Microsoft Dataverse plugin: unleashing coding agents on the enterprise | OD849
Kent Weare and Suyash Kshirsagar show how a Dataverse “skills” plugin can make agent-driven Dataverse work more reliable by grounding agents in real Dataverse metadata (tables, columns, relationships, views, security, and solutions) and executing tasks autonomously.
Overview
Coding agents can be effective, but in enterprise systems they often fail without domain-specific tooling: they hallucinate schema, misunderstand security constraints, and generate workflows that don’t match the platform’s real capabilities. This session introduces a Dataverse plugin designed to reduce those failures by giving agents a constrained, metadata-driven interface to Dataverse.
The presenters describe and demo:
- A plugin that exposes Dataverse concepts to an AI agent with guardrails:
- Tables, columns, and relationships
- Views
- Security model elements (business units, roles, profiles, sharing)
- Solutions
- How a natural language request can trigger multi-step, autonomous execution, including:
- Provisioning/setup steps
- Data imports
- Validation steps
- The plugin architecture and how it integrates with an MCP server.

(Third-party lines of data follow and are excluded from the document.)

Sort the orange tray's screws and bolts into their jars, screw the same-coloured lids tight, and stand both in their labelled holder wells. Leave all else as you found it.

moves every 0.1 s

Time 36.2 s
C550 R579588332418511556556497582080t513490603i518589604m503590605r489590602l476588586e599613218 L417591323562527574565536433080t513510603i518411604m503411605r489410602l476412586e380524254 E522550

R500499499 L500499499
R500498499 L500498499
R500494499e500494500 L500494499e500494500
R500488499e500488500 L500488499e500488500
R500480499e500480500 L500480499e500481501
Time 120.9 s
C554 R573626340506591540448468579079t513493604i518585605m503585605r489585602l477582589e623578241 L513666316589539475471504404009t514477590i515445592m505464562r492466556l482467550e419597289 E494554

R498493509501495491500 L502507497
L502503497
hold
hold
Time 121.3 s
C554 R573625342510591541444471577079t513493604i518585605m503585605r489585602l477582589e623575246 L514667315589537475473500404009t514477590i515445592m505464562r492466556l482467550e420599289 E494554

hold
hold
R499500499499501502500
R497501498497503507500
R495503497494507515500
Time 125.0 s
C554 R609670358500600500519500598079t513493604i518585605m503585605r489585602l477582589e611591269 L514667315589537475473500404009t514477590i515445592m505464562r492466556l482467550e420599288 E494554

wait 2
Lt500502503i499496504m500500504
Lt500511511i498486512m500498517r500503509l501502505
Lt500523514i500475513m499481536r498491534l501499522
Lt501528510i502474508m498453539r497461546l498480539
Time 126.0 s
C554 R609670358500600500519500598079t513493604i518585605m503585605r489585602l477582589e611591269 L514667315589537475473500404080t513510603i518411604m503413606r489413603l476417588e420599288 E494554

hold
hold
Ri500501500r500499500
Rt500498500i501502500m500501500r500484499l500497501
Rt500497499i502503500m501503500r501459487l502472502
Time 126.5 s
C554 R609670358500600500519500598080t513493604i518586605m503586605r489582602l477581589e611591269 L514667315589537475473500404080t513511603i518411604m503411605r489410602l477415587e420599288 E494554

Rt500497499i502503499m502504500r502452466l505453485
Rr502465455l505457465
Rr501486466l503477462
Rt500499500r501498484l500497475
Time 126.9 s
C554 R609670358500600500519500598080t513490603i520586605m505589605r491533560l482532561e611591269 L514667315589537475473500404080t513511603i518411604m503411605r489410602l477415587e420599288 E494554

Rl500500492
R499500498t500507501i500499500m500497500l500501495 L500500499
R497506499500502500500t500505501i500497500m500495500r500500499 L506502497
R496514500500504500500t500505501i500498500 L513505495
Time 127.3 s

Demo scenarios highlighted in the session
Natural-language operations against Dataverse
A user issues simple prompts to connect to CRM and perform Dataverse operations using the plugin, with the plugin providing the agent the necessary platform context (schema and constraints) to avoid guessing.
Task and data hygiene workflows
The session includes examples of using natural language to query work items (for example, open follow-up tasks for the week) and then perform cleanup actions to improve data hygiene.
Security model creation and validation
A key enterprise focus is using natural language to create and validate more complex Dataverse security models. The session calls out completing setup tasks such as:
- Business units
- Roles
- Profiles
- Validation
- Sharing
What the plugin is trying to solve
- Reduce hallucinations by grounding the agent in Dataverse metadata.
- Make agent-driven changes safer by constraining actions to what Dataverse actually supports.
- Enable reliable, repeatable multi-step execution for enterprise Dataverse development and administration tasks.